A stupid word
Last week, while I was wandering around the west coast looking at old airplanes and big rocks, Katherine Harris was hard at work trying to lose the Florida Senate race. Her latest misadventure began when she gave a pandering interview to a Baptist newsletter and never imagined that someone who wasn't a far-right, Christian fundamentalist might also read her words. In the course of the interview she called separation of church and state "that lie we have been told," claimed the founding fathers did not intent America to be a nation of secular laws, and warned "if you’re not electing Christians then in essence you are going to legislate sin." Mustang Bobby has the highlights here.
Naturally a few people who are not far-right, Christian fundamentalists did read her words--some of them members of the liberal press and even unhinged, leftist bloggers--and the poo hit the fan. Harris' explanation/non-apology amounts to,"I was telling a special interest group what they wanted to hear and some of my best friends are Jewish." To make the second point crystal clear, her statement made sure to throw the term "Judeo-Christian" around a lot.
"Judeo-Christian" is one of the more vile bits of double-speak in our political lexicon. For years that term was only used by academics in the humanities and social sciences to make some vague generalizations about Mediterranean and European culture. At some point in the near past it was adopted by right-wing culture warriors in an effort to pry Jewish voters away from the Democratic Party.
Historically, the modern religious right has been a Protestant movement. As they have become a real political power, their leaders realized that they needed to expand their coalition in order to be large enough to rule.
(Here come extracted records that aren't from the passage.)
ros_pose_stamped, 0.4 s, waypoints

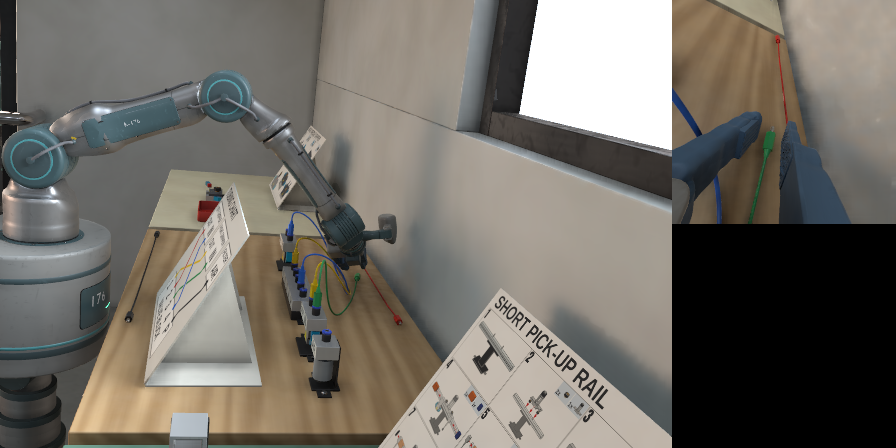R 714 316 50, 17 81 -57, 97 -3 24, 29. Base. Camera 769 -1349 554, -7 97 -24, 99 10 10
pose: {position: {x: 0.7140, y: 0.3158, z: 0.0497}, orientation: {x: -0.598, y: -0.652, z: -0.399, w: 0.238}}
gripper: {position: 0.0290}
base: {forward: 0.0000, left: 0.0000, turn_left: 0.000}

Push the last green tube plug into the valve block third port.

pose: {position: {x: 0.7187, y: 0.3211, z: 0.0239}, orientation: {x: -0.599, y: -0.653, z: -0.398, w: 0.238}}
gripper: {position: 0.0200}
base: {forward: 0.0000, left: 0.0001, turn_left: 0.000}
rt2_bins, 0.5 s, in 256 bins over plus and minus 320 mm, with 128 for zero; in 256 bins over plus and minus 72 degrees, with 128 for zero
Leaders of the Republican Party, in their complicated dance of captive and captor with the religious right, saw an opportunity to poach on some traditionally Democratic voter groups by adopting a modified version of the language of the religious right.
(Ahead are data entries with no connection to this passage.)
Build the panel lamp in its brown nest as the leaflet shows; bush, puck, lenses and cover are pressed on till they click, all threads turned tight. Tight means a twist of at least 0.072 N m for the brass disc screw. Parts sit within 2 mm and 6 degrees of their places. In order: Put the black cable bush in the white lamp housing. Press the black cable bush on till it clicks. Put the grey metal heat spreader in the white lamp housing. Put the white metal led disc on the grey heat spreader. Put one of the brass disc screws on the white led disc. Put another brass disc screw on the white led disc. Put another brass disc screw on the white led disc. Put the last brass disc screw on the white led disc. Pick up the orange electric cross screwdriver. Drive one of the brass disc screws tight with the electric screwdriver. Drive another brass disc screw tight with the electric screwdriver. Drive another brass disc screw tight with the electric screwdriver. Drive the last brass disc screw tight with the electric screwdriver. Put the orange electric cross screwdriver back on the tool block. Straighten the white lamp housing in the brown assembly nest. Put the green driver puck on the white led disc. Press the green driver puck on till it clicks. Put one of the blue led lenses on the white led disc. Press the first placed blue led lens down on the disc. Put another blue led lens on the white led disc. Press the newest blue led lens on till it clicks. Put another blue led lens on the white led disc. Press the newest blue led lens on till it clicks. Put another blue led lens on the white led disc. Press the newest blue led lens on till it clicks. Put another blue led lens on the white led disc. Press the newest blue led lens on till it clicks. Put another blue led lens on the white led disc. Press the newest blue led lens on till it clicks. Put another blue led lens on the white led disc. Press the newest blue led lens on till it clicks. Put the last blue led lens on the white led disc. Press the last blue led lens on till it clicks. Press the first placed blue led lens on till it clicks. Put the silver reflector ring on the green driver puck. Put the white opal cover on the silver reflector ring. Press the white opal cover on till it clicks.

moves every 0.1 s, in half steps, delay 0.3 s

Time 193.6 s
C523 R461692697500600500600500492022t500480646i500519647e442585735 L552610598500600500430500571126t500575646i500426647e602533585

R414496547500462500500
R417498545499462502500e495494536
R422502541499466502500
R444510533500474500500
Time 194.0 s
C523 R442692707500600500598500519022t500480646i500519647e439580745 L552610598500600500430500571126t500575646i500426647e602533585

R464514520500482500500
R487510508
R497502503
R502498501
The key was to get the religious right to disguise some of its purely Protestant associations and distance itself from its overt anti-Catholic and anti-Semitic history. American Protestantism, in general, was already headed in this direction, but the rise of Christian Zionism among fundamentalists and their apocalyptic fascination with Israel greatly aided this effort. The phrase "Judeo-Christian values" was the perfect marketing phrase to tell conservative Catholics and Jews that they had something in common with religious right Protestants and that they should all vote for the same slate of candidates.
So far, this marketing campaign has been more successful among Catholics than it has been among Jews. Too often, leaders of the religious right let slip old attitudes. In 1999 Jerry Falwell stated of the Antichrist, "Of course he'll be Jewish." That same year the Southern Baptist Convention restated converting the Jews as a major goal. And many Jews can't help but notice that the central apocalyptic narrative of Christian Zionism, as luridly told in books like the Left Behind series, is that the Jews will all gather into Israel where they can be conveniently killed to bring about the second coming of Christ. Only a tiny number of converts will survive.
In political discourse coming from the religious right, "Judeo-Christian" is essentially a code phrase that means "you should vote for us, you greedy Christ killers." Harris shows the true colors of the religious right when, speaking to a Christian audience, she conveniently forgets to include Jews among the exclusive possessors of morality who should rule this country. There might be some legitimate reasons why a Florida Jew might vote for such a person, but religion and morality should not be among them.
In the next installment of "Stupid Words I Never Want to Hear You Using" I'll explain why drunken lout Christopher Hitchens deserves to be thrown in a volcano for coining the neologism "Islamo-Fascist."